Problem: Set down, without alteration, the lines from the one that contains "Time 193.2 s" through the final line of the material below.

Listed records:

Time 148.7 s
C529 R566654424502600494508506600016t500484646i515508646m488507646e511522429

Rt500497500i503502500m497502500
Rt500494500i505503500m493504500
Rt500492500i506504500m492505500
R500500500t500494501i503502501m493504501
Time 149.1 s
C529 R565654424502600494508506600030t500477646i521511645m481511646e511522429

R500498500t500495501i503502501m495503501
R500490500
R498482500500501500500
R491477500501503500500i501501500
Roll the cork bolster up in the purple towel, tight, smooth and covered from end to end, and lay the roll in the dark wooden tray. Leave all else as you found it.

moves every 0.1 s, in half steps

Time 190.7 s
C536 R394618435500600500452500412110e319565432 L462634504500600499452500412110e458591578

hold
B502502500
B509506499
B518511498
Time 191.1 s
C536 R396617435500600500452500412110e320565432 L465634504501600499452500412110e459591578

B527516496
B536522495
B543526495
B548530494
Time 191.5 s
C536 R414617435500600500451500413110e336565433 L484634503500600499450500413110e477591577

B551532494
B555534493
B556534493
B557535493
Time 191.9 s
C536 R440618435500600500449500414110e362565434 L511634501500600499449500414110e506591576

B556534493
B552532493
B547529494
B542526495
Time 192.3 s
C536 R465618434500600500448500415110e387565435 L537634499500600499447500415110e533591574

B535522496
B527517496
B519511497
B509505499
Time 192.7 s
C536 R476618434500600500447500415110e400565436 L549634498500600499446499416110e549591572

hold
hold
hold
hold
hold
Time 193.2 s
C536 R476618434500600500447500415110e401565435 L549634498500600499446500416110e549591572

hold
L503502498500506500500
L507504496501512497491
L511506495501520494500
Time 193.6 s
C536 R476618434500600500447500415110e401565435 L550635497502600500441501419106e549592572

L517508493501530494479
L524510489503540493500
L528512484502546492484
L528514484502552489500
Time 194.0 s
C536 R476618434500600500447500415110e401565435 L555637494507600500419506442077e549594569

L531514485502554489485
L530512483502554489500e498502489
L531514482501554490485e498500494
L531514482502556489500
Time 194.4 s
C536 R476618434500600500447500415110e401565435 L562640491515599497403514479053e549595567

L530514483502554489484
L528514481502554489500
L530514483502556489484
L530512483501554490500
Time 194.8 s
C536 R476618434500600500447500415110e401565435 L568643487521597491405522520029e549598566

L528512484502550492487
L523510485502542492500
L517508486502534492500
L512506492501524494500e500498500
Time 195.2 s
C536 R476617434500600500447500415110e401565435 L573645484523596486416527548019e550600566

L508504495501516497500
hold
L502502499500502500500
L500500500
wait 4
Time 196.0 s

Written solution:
Time 193.2 s
C536 R476618434500600500447500415110e401565435 L549634498500600499446500416110e549591572

hold
L503502498500506500500
L507504496501512497491
L511506495501520494500
Time 193.6 s
C536 R476618434500600500447500415110e401565435 L550635497502600500441501419106e549592572

L517508493501530494479
L524510489503540493500
L528512484502546492484
L528514484502552489500
Time 194.0 s
C536 R476618434500600500447500415110e401565435 L555637494507600500419506442077e549594569

L531514485502554489485
L530512483502554489500e498502489
L531514482501554490485e498500494
L531514482502556489500
Time 194.4 s
C536 R476618434500600500447500415110e401565435 L562640491515599497403514479053e549595567

L530514483502554489484
L528514481502554489500
L530514483502556489484
L530512483501554490500
Time 194.8 s
C536 R476618434500600500447500415110e401565435 L568643487521597491405522520029e549598566

L528512484502550492487
L523510485502542492500
L517508486502534492500
L512506492501524494500e500498500
Time 195.2 s
C536 R476617434500600500447500415110e401565435 L573645484523596486416527548019e550600566

L508504495501516497500
hold
L502502499500502500500
L500500500
wait 4
Time 196.0 s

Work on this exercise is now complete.